Into this vibrant literary environment, Kingston WritersFest was launched in 2006 by a core group of dedicated and hardworking volunteers under the auspices of Kingston Frontenac Public Library and Kingston Literacy.

In 2009, under the direction of a new team headed by Merilyn Simonds, Kingston WritersFest was professionalized, moving to its home at the Holiday Inn Kingston Waterfront and expanding to include dozens of writers in every genre. Over the next five years, WritersFest developed outreach programs that touch thousands of local children and youth: Festival Field Trips for high-school students, Authors@School for elementary students, Kids on Sunday for families, and free rush seats for Queen’s and St. Lawrence students.

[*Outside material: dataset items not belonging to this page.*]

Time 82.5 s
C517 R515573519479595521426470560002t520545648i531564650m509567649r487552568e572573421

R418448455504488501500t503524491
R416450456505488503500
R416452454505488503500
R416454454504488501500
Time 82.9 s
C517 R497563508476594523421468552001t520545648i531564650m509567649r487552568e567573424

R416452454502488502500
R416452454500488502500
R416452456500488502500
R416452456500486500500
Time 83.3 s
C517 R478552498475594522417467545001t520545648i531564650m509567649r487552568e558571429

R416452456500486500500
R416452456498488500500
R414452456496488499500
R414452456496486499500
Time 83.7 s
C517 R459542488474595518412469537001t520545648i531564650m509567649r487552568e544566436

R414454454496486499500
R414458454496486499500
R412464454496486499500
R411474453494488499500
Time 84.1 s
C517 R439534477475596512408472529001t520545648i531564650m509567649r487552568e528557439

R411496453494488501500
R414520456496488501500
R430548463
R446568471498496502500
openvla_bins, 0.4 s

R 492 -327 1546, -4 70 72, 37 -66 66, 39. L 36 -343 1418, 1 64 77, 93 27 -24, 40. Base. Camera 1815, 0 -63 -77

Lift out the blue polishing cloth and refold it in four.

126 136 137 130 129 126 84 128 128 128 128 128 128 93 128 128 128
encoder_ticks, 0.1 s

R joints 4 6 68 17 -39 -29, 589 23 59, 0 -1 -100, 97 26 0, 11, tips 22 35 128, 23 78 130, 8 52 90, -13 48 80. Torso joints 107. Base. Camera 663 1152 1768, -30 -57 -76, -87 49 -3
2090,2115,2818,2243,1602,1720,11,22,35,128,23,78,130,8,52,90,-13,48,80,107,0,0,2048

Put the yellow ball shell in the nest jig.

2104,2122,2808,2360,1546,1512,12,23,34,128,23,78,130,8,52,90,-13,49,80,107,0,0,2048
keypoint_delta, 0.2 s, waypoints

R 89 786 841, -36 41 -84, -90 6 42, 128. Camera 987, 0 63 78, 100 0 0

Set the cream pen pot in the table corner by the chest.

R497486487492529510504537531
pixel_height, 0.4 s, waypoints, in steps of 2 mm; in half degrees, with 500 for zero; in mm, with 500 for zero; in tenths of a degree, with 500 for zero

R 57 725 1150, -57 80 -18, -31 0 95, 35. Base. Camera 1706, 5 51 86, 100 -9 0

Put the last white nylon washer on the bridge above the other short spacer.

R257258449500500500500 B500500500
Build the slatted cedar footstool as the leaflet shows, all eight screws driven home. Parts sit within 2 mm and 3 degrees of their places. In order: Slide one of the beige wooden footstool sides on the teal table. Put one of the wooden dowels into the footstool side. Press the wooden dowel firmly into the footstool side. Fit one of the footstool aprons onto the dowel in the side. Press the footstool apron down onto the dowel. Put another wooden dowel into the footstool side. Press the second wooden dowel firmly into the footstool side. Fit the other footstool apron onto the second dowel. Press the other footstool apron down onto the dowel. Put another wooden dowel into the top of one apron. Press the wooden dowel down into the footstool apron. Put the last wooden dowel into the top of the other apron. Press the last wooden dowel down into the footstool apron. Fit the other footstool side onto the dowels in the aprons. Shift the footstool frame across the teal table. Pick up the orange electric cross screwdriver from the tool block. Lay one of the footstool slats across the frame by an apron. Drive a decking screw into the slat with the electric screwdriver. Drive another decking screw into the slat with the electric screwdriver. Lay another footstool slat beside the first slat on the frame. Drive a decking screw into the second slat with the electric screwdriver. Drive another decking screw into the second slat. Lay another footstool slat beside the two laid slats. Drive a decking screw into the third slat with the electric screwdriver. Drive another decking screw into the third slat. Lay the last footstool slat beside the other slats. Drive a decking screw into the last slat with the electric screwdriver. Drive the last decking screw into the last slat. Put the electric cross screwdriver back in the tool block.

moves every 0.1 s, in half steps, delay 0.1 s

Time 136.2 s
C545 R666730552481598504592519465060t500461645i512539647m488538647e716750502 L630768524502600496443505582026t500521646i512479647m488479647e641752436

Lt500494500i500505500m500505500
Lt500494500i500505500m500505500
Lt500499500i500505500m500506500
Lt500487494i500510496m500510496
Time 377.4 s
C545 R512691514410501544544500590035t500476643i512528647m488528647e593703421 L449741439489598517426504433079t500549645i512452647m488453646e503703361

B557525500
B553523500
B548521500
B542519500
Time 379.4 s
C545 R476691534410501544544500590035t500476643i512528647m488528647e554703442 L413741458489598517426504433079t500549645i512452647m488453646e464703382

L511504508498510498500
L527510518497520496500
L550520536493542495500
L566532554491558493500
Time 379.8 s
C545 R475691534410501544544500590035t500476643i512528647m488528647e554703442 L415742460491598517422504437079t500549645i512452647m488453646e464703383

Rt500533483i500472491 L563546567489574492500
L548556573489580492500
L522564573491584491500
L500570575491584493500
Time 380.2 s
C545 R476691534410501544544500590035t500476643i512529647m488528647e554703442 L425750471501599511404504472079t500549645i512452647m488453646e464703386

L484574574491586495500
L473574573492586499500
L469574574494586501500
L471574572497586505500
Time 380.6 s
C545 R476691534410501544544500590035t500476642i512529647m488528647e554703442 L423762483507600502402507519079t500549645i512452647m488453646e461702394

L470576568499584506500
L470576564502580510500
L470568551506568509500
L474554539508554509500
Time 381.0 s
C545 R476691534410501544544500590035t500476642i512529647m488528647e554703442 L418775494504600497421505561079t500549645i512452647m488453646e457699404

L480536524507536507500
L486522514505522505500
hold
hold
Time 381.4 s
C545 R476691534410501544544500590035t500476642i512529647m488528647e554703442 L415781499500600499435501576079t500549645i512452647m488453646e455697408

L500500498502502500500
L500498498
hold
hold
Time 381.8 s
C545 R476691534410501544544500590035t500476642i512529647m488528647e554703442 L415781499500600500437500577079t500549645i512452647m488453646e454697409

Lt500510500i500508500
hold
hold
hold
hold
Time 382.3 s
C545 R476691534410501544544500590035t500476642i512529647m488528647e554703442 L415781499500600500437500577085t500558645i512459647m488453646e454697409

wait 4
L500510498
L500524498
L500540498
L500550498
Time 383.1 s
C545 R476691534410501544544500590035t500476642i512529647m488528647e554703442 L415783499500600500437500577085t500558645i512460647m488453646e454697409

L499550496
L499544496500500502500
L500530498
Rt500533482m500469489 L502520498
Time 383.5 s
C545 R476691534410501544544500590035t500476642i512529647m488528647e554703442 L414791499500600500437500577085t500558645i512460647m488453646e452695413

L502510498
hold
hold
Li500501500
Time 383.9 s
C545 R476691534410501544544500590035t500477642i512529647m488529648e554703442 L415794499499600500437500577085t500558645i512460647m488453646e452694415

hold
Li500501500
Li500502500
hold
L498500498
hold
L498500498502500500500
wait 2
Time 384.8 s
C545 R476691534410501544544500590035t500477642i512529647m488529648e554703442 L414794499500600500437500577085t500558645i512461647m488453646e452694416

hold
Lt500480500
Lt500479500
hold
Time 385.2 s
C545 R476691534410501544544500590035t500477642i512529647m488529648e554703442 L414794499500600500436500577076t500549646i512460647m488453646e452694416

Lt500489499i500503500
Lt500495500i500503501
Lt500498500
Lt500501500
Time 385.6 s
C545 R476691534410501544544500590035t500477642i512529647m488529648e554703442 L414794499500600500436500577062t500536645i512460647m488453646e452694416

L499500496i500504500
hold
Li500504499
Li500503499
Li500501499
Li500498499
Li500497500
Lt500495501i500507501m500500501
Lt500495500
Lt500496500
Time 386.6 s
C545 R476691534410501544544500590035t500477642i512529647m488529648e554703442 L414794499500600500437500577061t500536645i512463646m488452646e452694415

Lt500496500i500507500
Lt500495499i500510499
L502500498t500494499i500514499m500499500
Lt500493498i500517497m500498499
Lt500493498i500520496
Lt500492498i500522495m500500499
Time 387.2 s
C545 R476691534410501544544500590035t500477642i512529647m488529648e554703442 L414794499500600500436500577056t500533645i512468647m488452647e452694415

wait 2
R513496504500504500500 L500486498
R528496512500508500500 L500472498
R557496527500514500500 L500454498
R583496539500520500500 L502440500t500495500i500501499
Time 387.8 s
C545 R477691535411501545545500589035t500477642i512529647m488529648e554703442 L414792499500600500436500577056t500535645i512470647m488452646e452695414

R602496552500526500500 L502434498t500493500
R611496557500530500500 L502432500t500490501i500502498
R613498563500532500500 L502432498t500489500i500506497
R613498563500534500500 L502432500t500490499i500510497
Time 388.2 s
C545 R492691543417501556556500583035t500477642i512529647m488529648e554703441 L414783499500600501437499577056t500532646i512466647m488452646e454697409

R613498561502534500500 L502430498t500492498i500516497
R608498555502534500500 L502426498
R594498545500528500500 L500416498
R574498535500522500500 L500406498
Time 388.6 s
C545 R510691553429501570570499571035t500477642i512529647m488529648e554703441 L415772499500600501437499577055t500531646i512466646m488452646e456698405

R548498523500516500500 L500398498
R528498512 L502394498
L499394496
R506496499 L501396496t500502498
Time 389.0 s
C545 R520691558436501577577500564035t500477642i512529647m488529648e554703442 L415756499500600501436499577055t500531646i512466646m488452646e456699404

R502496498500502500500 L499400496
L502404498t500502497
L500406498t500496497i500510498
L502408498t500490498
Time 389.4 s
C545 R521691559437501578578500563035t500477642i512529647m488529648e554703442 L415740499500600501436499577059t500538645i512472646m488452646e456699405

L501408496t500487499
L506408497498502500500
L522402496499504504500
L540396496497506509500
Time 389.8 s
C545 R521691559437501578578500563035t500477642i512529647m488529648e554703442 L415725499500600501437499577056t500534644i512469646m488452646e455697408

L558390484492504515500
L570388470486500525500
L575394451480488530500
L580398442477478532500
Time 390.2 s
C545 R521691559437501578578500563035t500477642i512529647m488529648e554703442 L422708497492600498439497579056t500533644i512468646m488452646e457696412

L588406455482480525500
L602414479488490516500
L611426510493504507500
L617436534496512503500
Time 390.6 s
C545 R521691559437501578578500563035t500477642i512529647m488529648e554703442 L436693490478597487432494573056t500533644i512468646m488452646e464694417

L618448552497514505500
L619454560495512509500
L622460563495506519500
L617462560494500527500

Still lovingly organized by a dedicated staff and a corps of book-loving volunteers committed to fostering a love of literature, the festival now welcomes an audience of 8,500 to more than 50 events featuring some 70 authors from around the world, across the country, and down the street. Hailed as one of the best festivals in the country, it is renowned for its unique programming and the intimate atmosphere within which this community of readers and writers continues to grow.

In 2014, Barbara Bell takes over as Artistic Director, leading Kingston WritersFest into the next exciting stage of its evolution.